Annie Abrahams has a doctorate in biology from the University of Utrecht and a degree from the Academy of Fine Arts of Arnhem. In her work, using video, performance as well as the internet, she questions the possibilities and the limits of communication in general and more specifically investigates its modes under networked conditions. She is an internationally regarded pioneer of networked performance art. Abrahams creates situations meant to reveal messy and sloppy sides of human behaviour, to trap reality and so makes that reality available for thought. She has performed and shown work extensively in France, including at the Pompidou Centre, Paris; the CRAC in Sète; the Paris–Villette theater and in many international galleries and museums including among others The Museum of Contemporary Art in Zagreb; the Black Mountain College Museum + Arts Center in Asheville, North Carolina; the Espai d’Art Contemporani de Castelló, Spain; the New Musem, New York; the Armenian Center for Contemporary Experimental Art, Yerevan; Furtherfield gallery (formerly HTTP) in London and NIMk in Amsterdam, and in festivals such as the Moscow Film Festival; the International Film Festival of Rotterdam and the Stuttgarter Filmwinter (1prize 2011), and on online platforms as Rhizome.org and Turbulence.
Nathaniel Stern is an experimental installation and video artist, Internet artist, printmaker and writer. He has produced and collaborated on projects ranging from interactive and immersive environments, mixed reality art and online interventions, to digital and traditional printmaking, latex and concrete sculpture – often with kinetic parts. He’s won many awards, fellowships, commissions and residencies between South Africa, America, and all over Europe, and his book, Interactive Art and Embodiment: The Implicit Body as Performance, is due for release in mid-2013. Nathaniel holds a design degree from Cornell University, studio art Masters from the Interactive Telecommunications Program (NYU), and written PhD from Trinity College Dublin. He is an Associate Professor in the Department of Art and Design at the University of Wisconsin – Milwaukee.

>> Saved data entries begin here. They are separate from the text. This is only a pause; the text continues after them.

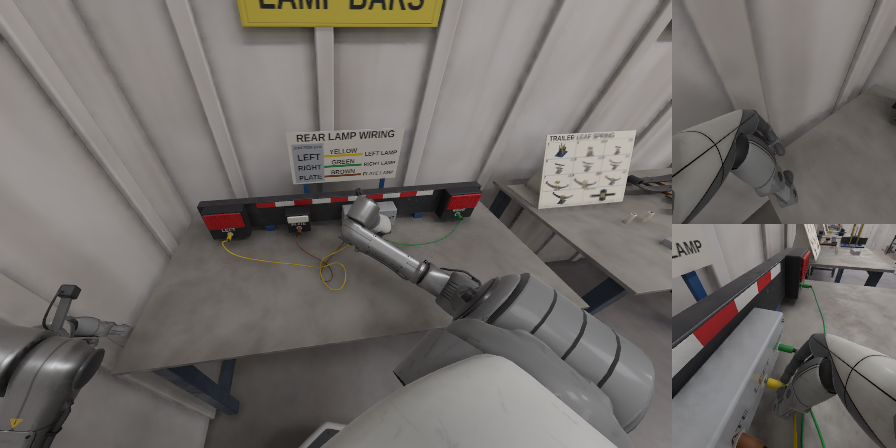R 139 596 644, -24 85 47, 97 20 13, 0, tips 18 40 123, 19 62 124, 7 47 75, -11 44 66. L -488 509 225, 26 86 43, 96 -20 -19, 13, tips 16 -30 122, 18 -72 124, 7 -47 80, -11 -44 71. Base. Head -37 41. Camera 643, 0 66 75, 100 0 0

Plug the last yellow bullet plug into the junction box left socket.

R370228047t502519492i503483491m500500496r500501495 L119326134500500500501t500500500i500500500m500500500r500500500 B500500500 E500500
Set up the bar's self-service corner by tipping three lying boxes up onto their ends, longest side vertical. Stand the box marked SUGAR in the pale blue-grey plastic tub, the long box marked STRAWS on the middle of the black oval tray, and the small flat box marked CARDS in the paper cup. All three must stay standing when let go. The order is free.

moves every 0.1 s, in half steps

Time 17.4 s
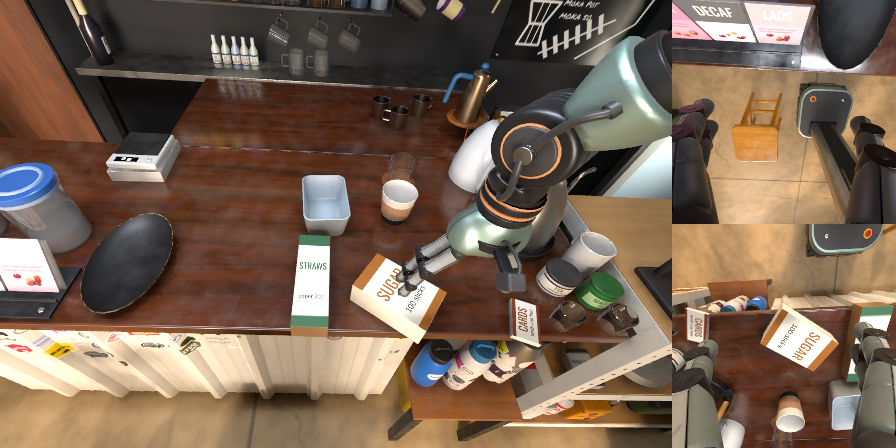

WWW: World Wild Web features Paula Crutchlow & Helen Varley Jamieson, Andy Deck, Mary Flanagan, Genetic Moo, Dominic Smith, and Sarah Waterson. To be alive is to be wild. And we humans have a will that shapes the world with language, song, lust, labour and play. And for those of us who connect with it, a network of machines now extends our reach, amplifies our urges and quickens our exchanges. The artists in this exhibition work and play with living organisms and technical things, systems and language, to explore how our relation to the natural world is changing. They introduce us to the unruly life going on in other natural webs of communication, knowledge and feral exchange. Gallery visitors (humans and dogs) are invited to view videos, interact with art installations and social media and undertake walks in the surrounding park with its other animals and edible plants. This exhibition is dedicated to Jay Griffiths, author of WILD: An Elemental Journey (2006).